We derived the weights of the calibrator using our NLST cohort comprising 1,249 malignant nodules and 14,828 benign nodules. This cohort was also used for the development of the DL algorithm as described in our manuscript. Figures 1 and 2 show the visual assessment of the calibration of the DL algorithm before and after Platt’s scaling through histogram density plots and reliability curves for the NLST and the DLCST cohorts. Table 1 shows the binary cross-entropy loss and the Brier score loss of the algorithm’s outputs on the NLST and DLCST cohorts. Figure 3 shows the calibrated risk scores for the same nodules that were shown in Figure 5 of our manuscript.

**Figure 1.** Visual assessment of the calibration of the deep learning (DL) algorithm for malignancy risk estimation of pulmonary nodules detected at screening CT through histogram density plots of outputs in the development cohort from the National Lung Screening Trial (NLST), left, and the full external validation cohort (DLCST), right, before (top) and after (bottom) calibration with Platt’s scaling.

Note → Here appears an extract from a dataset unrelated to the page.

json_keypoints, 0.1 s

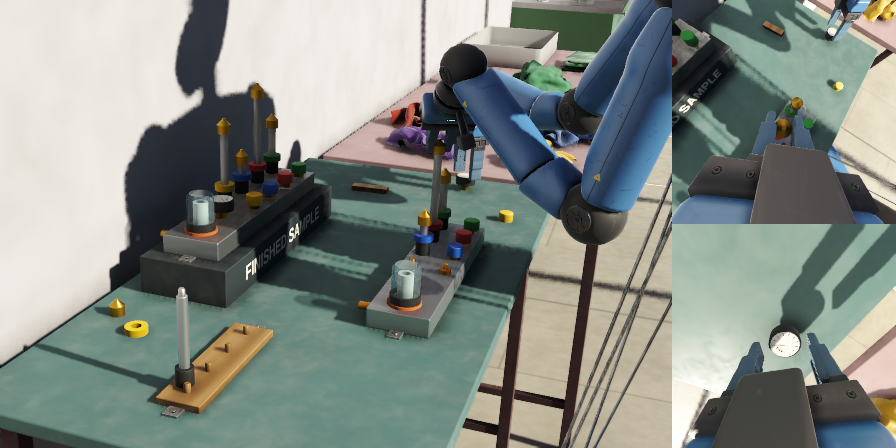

**Figure 2.** Visual assessment of the calibration of the deep learning (DL) algorithm for malignancy risk estimation of pulmonary nodules through calibration plots (also called reliability diagrams) in the development cohort from the National Lung Screening Trial (NLST), left, and the full external validation cohort from the Danish Lung Cancer Screening Trial (DLCST), right.

**Table 1.** Brier score loss and binary cross-entropy for the DL algorithm on the NLST and DLCST cohorts before and after calibration with Platt’s scaling.

Cohort | Brier score loss | Binary cross-entropy |
---|---|---|

NLST (development) | Uncalibrated: 0.091; Calibrated: 0.049 | Uncalibrated: 0.308; Calibrated: 0.170 |

DLCST (external validation) | Uncalibrated: 0.055; Calibrated: 0.045 | Uncalibrated: 0.211; Calibrated: 0.155 |

**Figure 3.** Examples of CT images in nodules from the Danish Lung Cancer Screening Trial (DLCST) with (A-D) high and (E-H) low agreement between the deep learning (DL) algorithm and the clinicians for malignancy risk estimation. The raw DL outputs are shown along with the calibrated DL risk scores for each nodule from Figure 5 of our publication.

# Summary

The previous version of our deep learning (DL) algorithm for malignancy risk estimation of pulmonary nodules produced uncalibrated malignancy risk scores. The algorithm produced overconfident and polarized outputs, with the malignancy risks close to either 0 or 1. In this article, we described how we used Platt’s scaling to calibrate the DL algorithm’s probabilities. Qualitative assessments through histogram density plots and reliability diagrams and quantitative assessments with the Brier score loss show that the algorithm has better calibration. We made both the uncalibrated outputs and the calibrated outputs available through the publicly available algorithm on grand-challenge.org.